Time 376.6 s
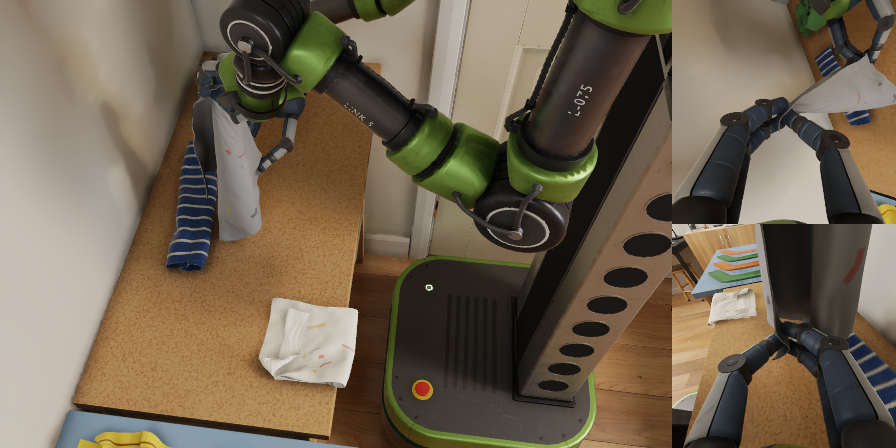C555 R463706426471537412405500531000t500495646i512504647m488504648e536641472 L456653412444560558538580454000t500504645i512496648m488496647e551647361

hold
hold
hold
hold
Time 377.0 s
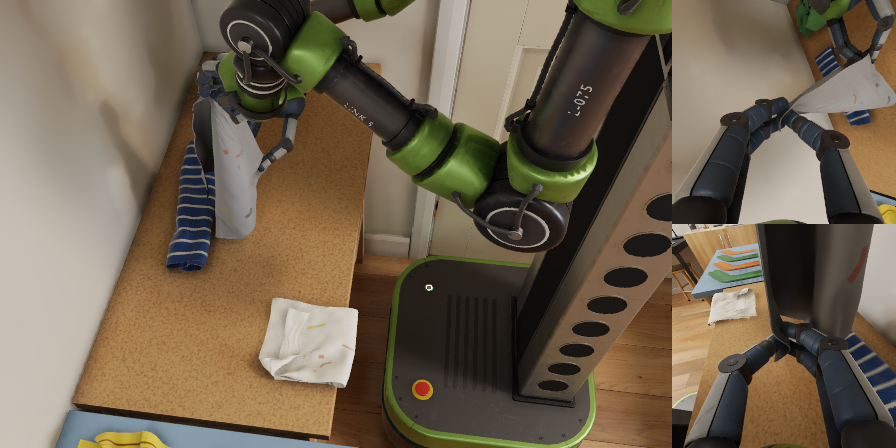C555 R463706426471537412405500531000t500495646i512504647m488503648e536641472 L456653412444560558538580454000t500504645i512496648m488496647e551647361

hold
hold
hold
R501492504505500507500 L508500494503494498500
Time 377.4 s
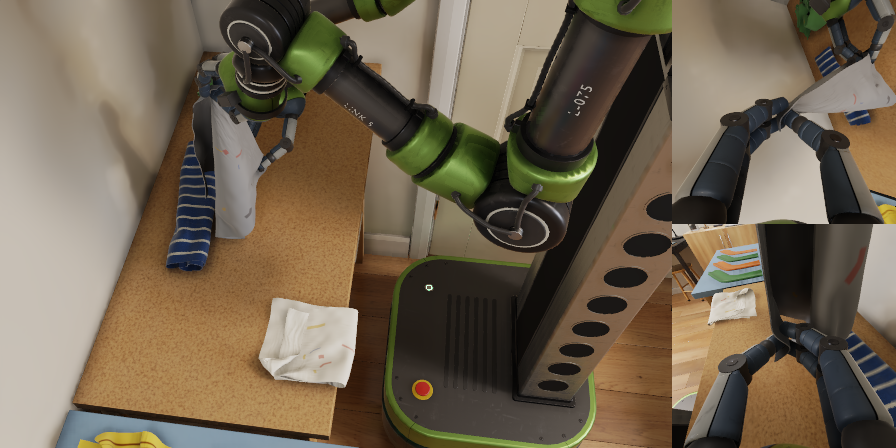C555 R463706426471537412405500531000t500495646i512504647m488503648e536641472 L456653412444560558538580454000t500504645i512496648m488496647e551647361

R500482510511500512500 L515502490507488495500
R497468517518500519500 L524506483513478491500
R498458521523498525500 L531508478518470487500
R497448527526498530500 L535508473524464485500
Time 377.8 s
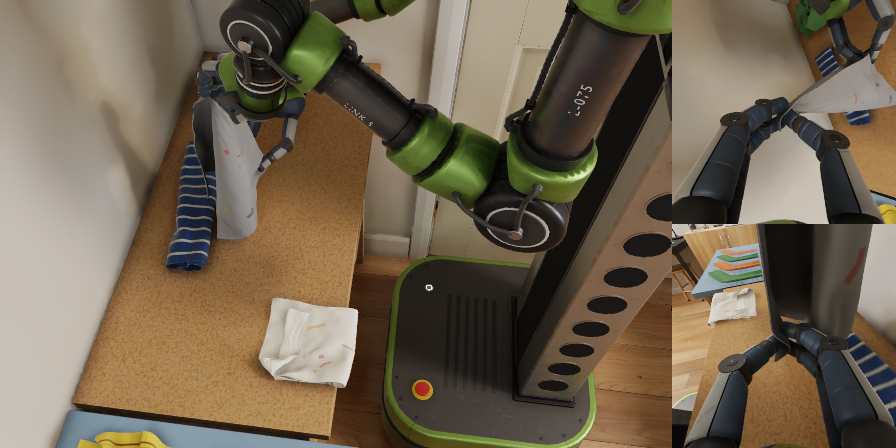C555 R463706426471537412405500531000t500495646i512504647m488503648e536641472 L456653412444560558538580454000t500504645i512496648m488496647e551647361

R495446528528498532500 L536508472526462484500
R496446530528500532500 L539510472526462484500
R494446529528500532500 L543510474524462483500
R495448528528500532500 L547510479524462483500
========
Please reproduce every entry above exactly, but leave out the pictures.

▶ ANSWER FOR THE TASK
Time 376.6 s
C555 R463706426471537412405500531000t500495646i512504647m488504648e536641472 L456653412444560558538580454000t500504645i512496648m488496647e551647361

hold
hold
hold
hold
Time 377.0 s
C555 R463706426471537412405500531000t500495646i512504647m488503648e536641472 L456653412444560558538580454000t500504645i512496648m488496647e551647361

hold
hold
hold
R501492504505500507500 L508500494503494498500
Time 377.4 s
C555 R463706426471537412405500531000t500495646i512504647m488503648e536641472 L456653412444560558538580454000t500504645i512496648m488496647e551647361

R500482510511500512500 L515502490507488495500
R497468517518500519500 L524506483513478491500
R498458521523498525500 L531508478518470487500
R497448527526498530500 L535508473524464485500
Time 377.8 s
C555 R463706426471537412405500531000t500495646i512504647m488503648e536641472 L456653412444560558538580454000t500504645i512496648m488496647e551647361

R495446528528498532500 L536508472526462484500
R496446530528500532500 L539510472526462484500
R494446529528500532500 L543510474524462483500
R495448528528500532500 L547510479524462483500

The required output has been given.